Forum Moderators: phranque

Message Too Old, No Replies

How to canonicalize .html to .php and /index.html to "/"

How can I do both at the same time?

         

suzukik

9:46 pm on Jan 23, 2009 (gmt 0)

10+ Year Member



One of my clients will canonicalize "/index.html" and "/".
I know I should write on .htaccess like this:

RewriteCond %{THE_REQUEST} ^.*/index.html
RewriteRule ^(.*)index.html$ http://www.example.com/$1 [R=301,L]

He has recently changed file extension of the pages from .html to .php.
(New .php pages have already indexed and cannot be reverted to .html.)

I quess I should write on .htaccess like this:


RewriteRule (.*).html $1.php [PT,L]

Can I write both description as they are? Or are some modifications necessary?

g1smd

11:55 pm on Jan 23, 2009 (gmt 0)

WebmasterWorld Senior Member 10+ Year Member Top Contributors Of The Month



You are in trouble, as what you could have done in advance is simply set up your server so that you continued to use .html URLs, and either had .html files parsed for the PHP scripting within them, or implemented a rewrite so that asking for a .html URL resulted in the content being delivered from the appropriate .php file without revealing what the name of that file actually was.
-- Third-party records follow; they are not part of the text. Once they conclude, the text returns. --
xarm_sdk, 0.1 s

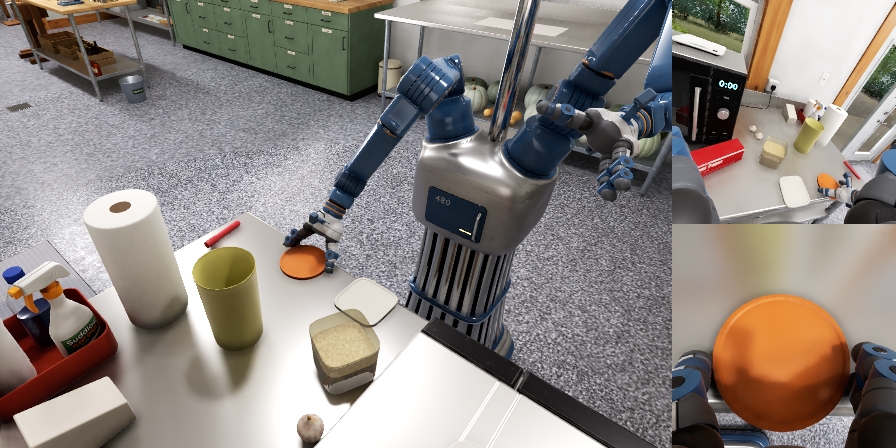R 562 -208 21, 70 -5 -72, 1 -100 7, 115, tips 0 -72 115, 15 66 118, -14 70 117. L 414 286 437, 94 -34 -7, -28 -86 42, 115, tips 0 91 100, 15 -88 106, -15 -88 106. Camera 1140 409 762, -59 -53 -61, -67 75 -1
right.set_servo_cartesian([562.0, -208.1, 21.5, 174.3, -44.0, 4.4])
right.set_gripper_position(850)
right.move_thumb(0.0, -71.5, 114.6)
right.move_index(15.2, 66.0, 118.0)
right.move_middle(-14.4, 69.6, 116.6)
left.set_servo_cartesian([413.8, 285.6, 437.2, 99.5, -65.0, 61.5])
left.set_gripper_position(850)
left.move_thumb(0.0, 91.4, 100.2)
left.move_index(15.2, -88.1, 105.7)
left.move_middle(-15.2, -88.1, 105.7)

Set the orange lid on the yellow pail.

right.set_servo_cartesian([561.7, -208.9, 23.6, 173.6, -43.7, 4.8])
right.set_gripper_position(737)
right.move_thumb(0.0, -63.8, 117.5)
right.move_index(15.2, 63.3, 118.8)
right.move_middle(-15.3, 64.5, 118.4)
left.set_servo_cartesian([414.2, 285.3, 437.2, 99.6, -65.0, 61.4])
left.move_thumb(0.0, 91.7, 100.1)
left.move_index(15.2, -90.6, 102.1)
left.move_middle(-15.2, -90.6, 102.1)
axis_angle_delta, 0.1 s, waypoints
You would have continued to use .html URLs in the links within your site.

There are a number of options available to you now, most of which are far from optimum.
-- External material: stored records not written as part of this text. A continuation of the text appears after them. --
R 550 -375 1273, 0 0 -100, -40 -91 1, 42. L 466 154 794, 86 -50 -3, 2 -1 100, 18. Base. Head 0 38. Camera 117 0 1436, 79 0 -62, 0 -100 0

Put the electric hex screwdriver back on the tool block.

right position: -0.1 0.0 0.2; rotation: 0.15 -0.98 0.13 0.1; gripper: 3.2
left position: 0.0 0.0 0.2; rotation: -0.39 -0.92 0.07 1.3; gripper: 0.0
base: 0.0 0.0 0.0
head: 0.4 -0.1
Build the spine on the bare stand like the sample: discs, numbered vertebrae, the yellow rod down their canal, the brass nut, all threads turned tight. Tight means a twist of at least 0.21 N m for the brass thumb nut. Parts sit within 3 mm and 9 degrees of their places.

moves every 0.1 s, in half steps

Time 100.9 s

Your new RewriteRule will allow each .php file to be accessed just the same whether the requested URL ends in .html or in .php and that will make things even worse. You have introduced Duplicate Content issues.
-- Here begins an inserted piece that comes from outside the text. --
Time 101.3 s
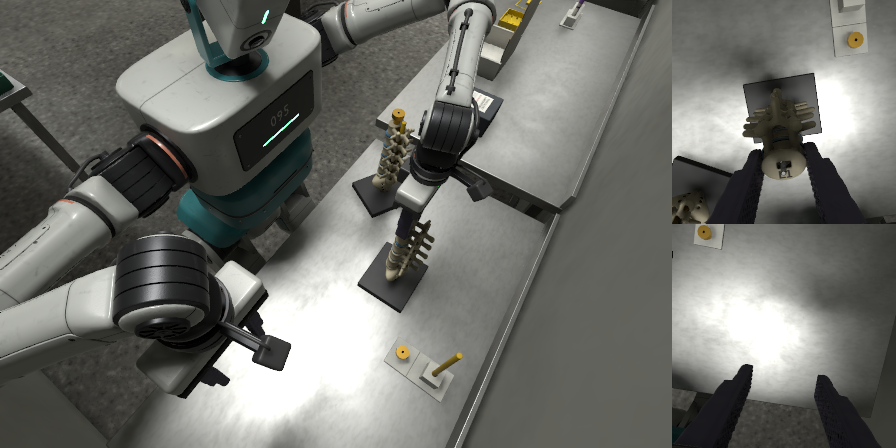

The optimum way would be to use .html URLs for everything again (and can be done, even if the files on the server have .php file names).

The second best option is to redirect .html URLs over to .php URLs so that visitors following old bookmarks etc will still be able to reach the content. There may be a ranking drop of 3 to 6 months caused by changing your URLs.

suzukik

1:10 am on Jan 24, 2009 (gmt 0)

10+ Year Member



I found the best solution is to make PHP run in the .html as you says:

AddType application/x-httpd-php .html

Then to canonicalize "/index.html" and "/".


RewriteCond %{THE_REQUEST} ^.*/index.html
RewriteRule ^(.*)index.html$ http://www.example.com/$1 [R=301,L]

I can redirect all .html to .php instead:


redirectMatch 301 ^/(.*)\.html$ http://www.example.com/$1.php

But canonicalization of "/index.html(php?)" and "/" fails because a loop occurs.

I'm asking him whether or not he can't really revert the extension.

P.S.
Precisely speaking, the client is not mine but my friend's. I would have never let him make such a troublesome mistake.

g1smd

1:33 am on Jan 24, 2009 (gmt 0)

WebmasterWorld Senior Member 10+ Year Member Top Contributors Of The Month



Never mix RewriteRule and RedirectMatch in the same .htaccess file.

Use RewriteRule for both, and have the redirect as first, and rewrite as last. Make sure that both rules have [L] on the end.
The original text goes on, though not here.